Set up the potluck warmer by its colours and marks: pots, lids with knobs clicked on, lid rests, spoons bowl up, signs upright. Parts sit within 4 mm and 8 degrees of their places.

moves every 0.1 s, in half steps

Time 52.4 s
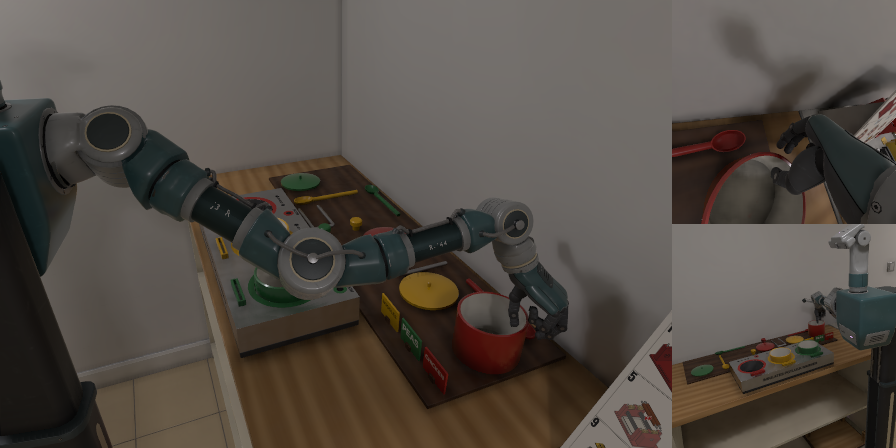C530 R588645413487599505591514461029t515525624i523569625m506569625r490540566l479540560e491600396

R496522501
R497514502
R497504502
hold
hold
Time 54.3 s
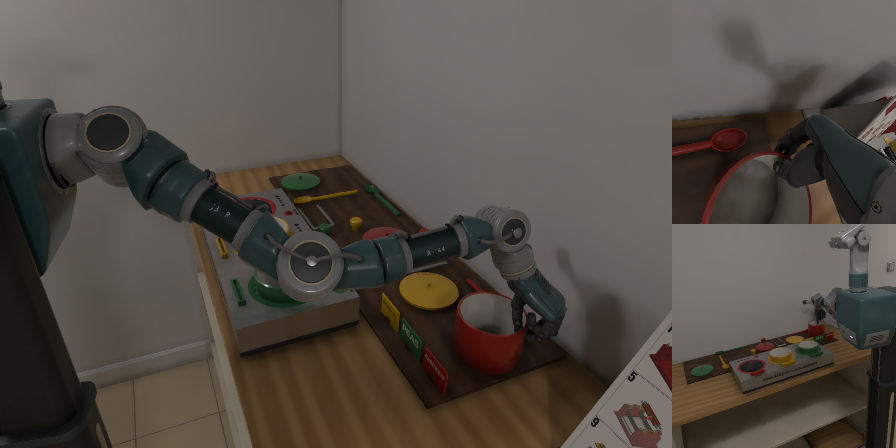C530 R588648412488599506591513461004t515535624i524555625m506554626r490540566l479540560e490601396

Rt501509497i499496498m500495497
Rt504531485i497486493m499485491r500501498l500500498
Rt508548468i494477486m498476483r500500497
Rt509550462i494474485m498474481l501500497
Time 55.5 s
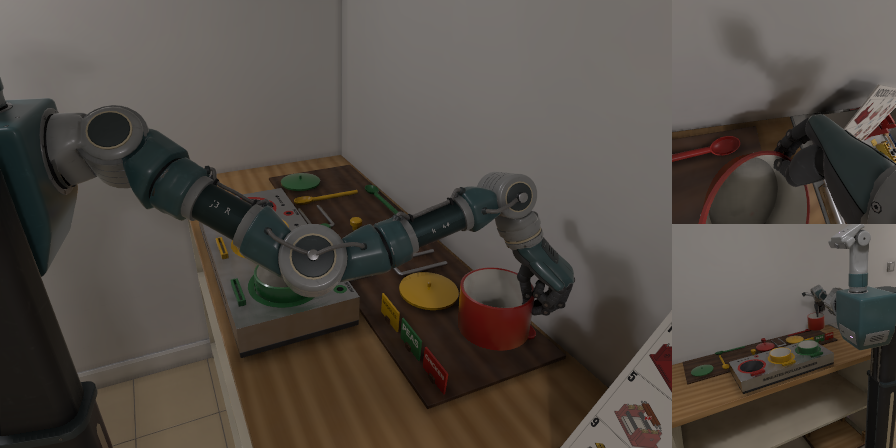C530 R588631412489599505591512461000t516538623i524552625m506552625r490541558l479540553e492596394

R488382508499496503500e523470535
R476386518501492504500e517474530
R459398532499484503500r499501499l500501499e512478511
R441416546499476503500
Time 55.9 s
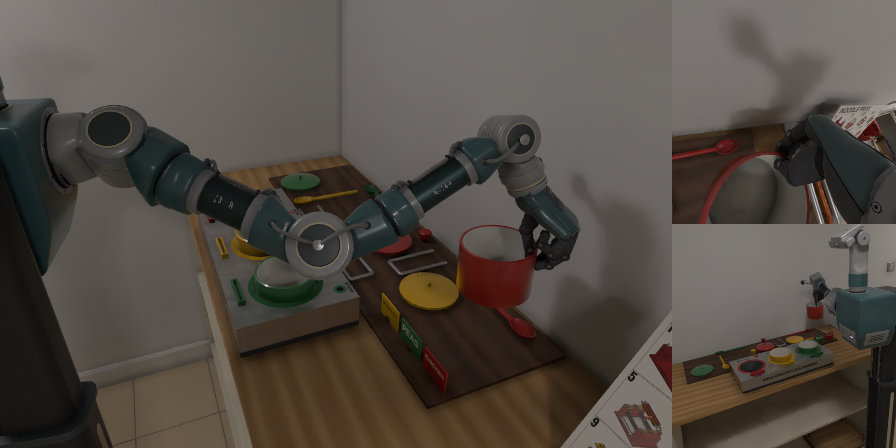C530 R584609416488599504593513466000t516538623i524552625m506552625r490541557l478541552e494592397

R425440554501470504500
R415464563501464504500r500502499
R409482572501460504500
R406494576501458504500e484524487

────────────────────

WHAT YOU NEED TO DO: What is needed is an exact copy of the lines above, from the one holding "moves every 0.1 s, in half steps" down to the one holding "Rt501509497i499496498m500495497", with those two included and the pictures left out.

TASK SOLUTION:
moves every 0.1 s, in half steps

Time 52.4 s
C530 R588645413487599505591514461029t515525624i523569625m506569625r490540566l479540560e491600396

R496522501
R497514502
R497504502
hold
hold
Time 54.3 s
C530 R588648412488599506591513461004t515535624i524555625m506554626r490540566l479540560e490601396

Rt501509497i499496498m500495497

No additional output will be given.